うつ病の診断書、「表現弱める」医師9割 復職に配慮(朝日新聞)
働いている人を診断する際、本当は「うつ病」なのに、診断書に「抑うつ状態」「心身疲弊」などと軽い症状に書き換えている医師が約9割に上ることが、労災病院の医師らによる医師の意識調査で明らかになった。うつ病と診断されると職場復帰が難しくなるのではないか、と考える患者の立場を考慮しているという。「心の病」の実態の把握がぶれ、本人の治療や企業・周囲の理解を妨げる危険もある。
関西労災病院心療内科・精神科の柏木雄次郎部長らが昨年2月、全国の心療内科と精神科の開業医ら約3000人を対象にアンケートを郵送し、匿名で846人から回答を得た。調査結果は近く日本職業・災害医学会会誌に掲載される。
調査結果によると、診断の際に、92%が「虚偽でない範囲で診断病名の表現を緩和する」とした。
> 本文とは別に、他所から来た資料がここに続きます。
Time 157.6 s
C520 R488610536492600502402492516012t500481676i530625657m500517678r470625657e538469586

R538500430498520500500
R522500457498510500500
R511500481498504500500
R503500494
うつ病の表現には「抑うつ状態」が40%で最も多く、ほかにも「心身症」「心身疲弊状態」など「病気」という印象を弱めようとする傾向が見られた。
患者の意向に沿った診断書の作成について、厚生労働省は「患者をだまして事実と全く異なることを書くのでなければ、診断書の偽造ともいえない」(医事課)との見方だが、調査した柏木部長は「あいまいな表現が広がれば、病気に対する職場の理解が進まず、適した仕事量を話し合うことも難しくなる」と指摘する。
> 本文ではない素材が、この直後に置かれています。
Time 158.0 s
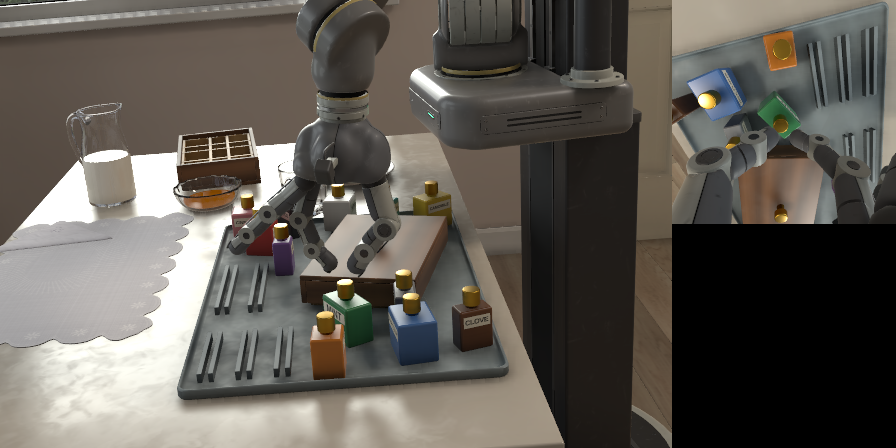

また復職条件については、96%の医師が日常生活に支障がない「寛解状態」で可能と考えているが、74%の医師は会社側から「完全治癒」を求められていた。ただ、うつ病は再発しないと断言することが難しく、「完治」の判断がしにくい。
労働相談に応じている日本労働弁護団は「復職を望んでも会社側が拒み、休職状態を長引かせて解雇に追い込むケースがここ2、3年目立っている」という。
厚労省の02年の調査では、仕事で強いストレスを感じている労働者は全体の6割を超えた。うつ病患者を含む精神障害者の労災申請数は03年度は438件、認定数は108件といずれも過去最高を更新している。